Re: Parallel pg_dump's error reporting doesn't work worth squat

Поиск
Список
Период
Сортировка
От Kyotaro HORIGUCHI
Тема Re: Parallel pg_dump's error reporting doesn't work worth squat
Дата
Msg-id 20160525.130137.175160263.horiguchi.kyotaro@lab.ntt.co.jp
обсуждение исходный текст
Ответ на Re: Parallel pg_dump's error reporting doesn't work worth squat  (Tom Lane <tgl@sss.pgh.pa.us>)
Ответы Re: Parallel pg_dump's error reporting doesn't work worth squat  (Tom Lane <tgl@sss.pgh.pa.us>)
Список pgsql-hackers
Hello,

# Note for convenience for others: The commit fixing the original
# issue is 1aa41e3eae3746e05d0e23286ac740a9a6cee7df.

At Mon, 23 May 2016 13:40:30 -0400, Tom Lane <tgl@sss.pgh.pa.us> wrote in <1336.1464025230@sss.pgh.pa.us>
> I wrote:
> >> ... the pg_dump process has crashed with a SIGPIPE without printing
> >> any message whatsoever, and without coming anywhere near finishing the
> >> dump.
> 
> > Attached is a proposed patch for this.  It reverts exit_horribly() to
> > what it used to be pre-9.3, ie just print the message on stderr and die.
> > The master now notices child failure by observing EOF on the status pipe.
> > While that works automatically on Unix, we have to explicitly close the
> > child side of the pipe on Windows (could someone check that that works?).
> > I also fixed the parent side to ignore SIGPIPE earlier, so that it won't
> > just die if it was in the midst of sending to the child.
> 
> Now that we're all back from PGCon ... does anyone wish to review this?
> Or have an objection to treating it as a bug fix and patching all branches
> back to 9.3?

FWIW, it seems to me a bug which should be fixed to back
branches.

I tried this only on Linux (I'll try it on Windows afterward) and
got something like this.

pg_dump: [archiver (db)] pg_dump: [archiver (db)] connection to database "postgres" failed: fe_sendauth: no password
supplied
connection to database "postgres" failed: fe_sendauth: no password supplied
pg_dump: [archiver (db)] connection to database "postgres" failed: fe_sendauth: no password supplied
<some repeats>
pg_dump: [parallel archiver] a worker process died unexpectedly
pg_dump: [archiver (db)] connection to database "postgres" failed: fe_sendauth: no password supplied
<some repeats>


Although the error messages from multiple children are cluttered,
it would be inevitable and better than vanishing.

It seems hard to distinguish the meaning among the module names
enclosed by '[]' but it is another issue.

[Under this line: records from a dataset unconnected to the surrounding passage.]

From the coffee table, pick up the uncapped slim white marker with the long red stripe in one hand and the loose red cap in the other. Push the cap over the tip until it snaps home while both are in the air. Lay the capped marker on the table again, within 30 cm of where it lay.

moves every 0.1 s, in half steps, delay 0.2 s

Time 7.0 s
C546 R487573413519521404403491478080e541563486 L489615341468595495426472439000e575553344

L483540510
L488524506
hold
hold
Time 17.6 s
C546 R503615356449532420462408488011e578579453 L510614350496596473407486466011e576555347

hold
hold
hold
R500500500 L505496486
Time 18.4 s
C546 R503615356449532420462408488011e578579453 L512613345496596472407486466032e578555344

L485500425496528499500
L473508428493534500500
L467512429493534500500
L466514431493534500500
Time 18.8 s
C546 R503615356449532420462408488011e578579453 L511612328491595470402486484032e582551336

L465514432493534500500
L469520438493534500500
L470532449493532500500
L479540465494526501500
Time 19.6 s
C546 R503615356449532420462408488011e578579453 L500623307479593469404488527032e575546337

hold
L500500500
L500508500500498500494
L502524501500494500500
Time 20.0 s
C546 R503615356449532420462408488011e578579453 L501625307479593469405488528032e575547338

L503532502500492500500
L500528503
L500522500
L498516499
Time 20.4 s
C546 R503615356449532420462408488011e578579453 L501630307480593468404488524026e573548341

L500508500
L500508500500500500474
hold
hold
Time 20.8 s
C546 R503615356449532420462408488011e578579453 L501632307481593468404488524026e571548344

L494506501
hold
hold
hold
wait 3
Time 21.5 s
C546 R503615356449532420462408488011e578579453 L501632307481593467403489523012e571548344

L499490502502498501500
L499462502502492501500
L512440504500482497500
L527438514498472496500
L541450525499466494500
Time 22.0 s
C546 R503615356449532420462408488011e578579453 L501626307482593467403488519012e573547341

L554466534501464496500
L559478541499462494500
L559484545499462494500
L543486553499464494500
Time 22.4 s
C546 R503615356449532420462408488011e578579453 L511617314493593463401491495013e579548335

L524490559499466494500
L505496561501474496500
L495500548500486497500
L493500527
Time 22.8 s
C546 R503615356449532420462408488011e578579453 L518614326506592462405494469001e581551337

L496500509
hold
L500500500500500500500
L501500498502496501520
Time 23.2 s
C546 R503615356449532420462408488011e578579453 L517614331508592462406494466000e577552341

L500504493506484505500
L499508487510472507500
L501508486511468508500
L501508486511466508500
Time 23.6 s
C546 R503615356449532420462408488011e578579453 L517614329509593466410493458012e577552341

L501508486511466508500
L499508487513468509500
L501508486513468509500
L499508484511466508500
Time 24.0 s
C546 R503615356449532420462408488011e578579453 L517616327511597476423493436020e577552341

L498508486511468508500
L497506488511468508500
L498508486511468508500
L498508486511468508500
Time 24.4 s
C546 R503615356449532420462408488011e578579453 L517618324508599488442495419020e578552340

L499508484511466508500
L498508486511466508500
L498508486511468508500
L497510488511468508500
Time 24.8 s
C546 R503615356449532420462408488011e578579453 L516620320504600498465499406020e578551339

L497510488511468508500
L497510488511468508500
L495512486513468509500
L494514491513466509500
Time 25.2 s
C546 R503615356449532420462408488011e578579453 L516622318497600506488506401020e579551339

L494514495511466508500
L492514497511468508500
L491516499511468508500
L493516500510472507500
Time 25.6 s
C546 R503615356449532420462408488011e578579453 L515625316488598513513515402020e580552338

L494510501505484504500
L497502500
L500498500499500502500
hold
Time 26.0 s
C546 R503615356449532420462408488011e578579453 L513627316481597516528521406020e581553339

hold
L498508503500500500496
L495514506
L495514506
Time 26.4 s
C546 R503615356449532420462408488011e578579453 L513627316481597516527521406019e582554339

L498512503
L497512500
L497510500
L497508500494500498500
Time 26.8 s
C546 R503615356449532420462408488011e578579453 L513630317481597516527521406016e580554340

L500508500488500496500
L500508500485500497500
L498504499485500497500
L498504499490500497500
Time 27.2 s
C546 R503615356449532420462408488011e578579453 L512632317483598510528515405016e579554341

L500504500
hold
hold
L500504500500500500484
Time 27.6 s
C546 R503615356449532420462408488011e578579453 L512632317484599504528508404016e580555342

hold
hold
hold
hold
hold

In archive_close_connection, the following change means that
si->AHX could be NULL there, as the existing code for
non-parallel does. But it seems to be set once for
si(=shutdown_info)'s lifetime, before reaching there, to a valid
value.

-            DisconnectDatabase(si->AHX);
+            if (si->AHX)
+                DisconnectDatabase(si->AHX);

Shouldn't archive_close_connection have an assertion (si->AHX !=
NULL) instead of checking "if (si->AHX)" in each path?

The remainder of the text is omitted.